Simply telling the story of evil with God's determination to eradicate it through Christ enables the Christian to confront the postmodern without unnecessarily offending him.


Some years ago Sinclair Ferguson spoke at our Reformed ministerial meeting here in Kansas City. My friend and then parishioner Lynn Marshall assigned him the topic, “The Local Church and Evangelism.” In characteristic fashion, Dr. Ferguson tweaked the title to read, “The Local Church Is Evangelism.”

In his presentation Dr. Ferguson pointed out how there's little one-on-one evangelism in the Bible (the story of Philip and the Ethiopian eunuch is a noticeable exception, which Ferguson granted). The church in the book of Acts does evangelism as a community. What's descriptive in the book of Acts is not necessarily prescriptive, though powerfully suggestive.

In too much Christian literature, being evangelistic sadly assumes being an extrovert. Introversion in these formulations is necessarily sinful. The Bible does reprove us for being ashamed of the gospel, but nowhere are we chided for being shy.

This is why I believe there's something ingenious about Vacation Bible School and similar models. With a communal program like VBS the entire church can be involved in the enterprise of evangelism. The extroverts can be the front-line teachers and the introverts can work behind the scenes, but there's no excuse for not being involved somewhere. Everyone has an evangelistic calling.


Rousas J. Rushdoony argues in The Flight from Humanity that under the influence of Greek thought, Christians began to insist that man is divided into various parts and that the most important of these parts is the intellect. This doctrine of the primacy of the intellect was eventually embraced by Christians such that the church's evangelistic calling was reduced to communicating intellectual information to the brain, whether distributing tracts, for example, or broadcasting a message over the radio, etc.
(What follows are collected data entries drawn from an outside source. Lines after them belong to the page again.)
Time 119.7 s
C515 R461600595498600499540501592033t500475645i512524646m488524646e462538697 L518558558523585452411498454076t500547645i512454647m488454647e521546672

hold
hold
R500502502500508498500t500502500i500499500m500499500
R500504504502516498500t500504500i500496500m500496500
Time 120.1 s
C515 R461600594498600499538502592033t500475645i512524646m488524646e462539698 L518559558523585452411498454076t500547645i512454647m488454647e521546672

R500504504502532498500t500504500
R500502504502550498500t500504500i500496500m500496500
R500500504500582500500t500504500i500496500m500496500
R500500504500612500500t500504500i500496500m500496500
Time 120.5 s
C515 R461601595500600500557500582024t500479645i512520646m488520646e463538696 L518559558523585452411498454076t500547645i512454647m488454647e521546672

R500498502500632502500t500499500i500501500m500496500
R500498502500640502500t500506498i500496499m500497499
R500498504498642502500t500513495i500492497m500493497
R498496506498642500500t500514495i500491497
This was especially the case in American revivalism.

Without denying the propriety and occasional value of tract distribution and radio broadcasts, I would want to argue for more holistic evangelism, of which Christian hospitality is a wonderful example. Why not invite a neighbor family over to your house and display for them Christian hospitality so they observe the gospel in action. Let them see the dynamics of a Christian family and hear the gospel in your devotions at the end of the meal.

The Lord Jesus redeems us body and soul. Analogously we care for people, body and soul. We're interested not simply in winning a debate, but in winning a person, not simply in convincing the mind, but in converting the soul, not simply in filling the mind, but in feeding the belly. Given this biblical anthropology holistic evangelism makes a lot of sense.

Because we take the Scriptures seriously and endeavor to be “all things to all men” (1 Corinthians 9:24), let's implement evangelistic methodologies in our postmodern age that are narrative-minded, communal and holistic.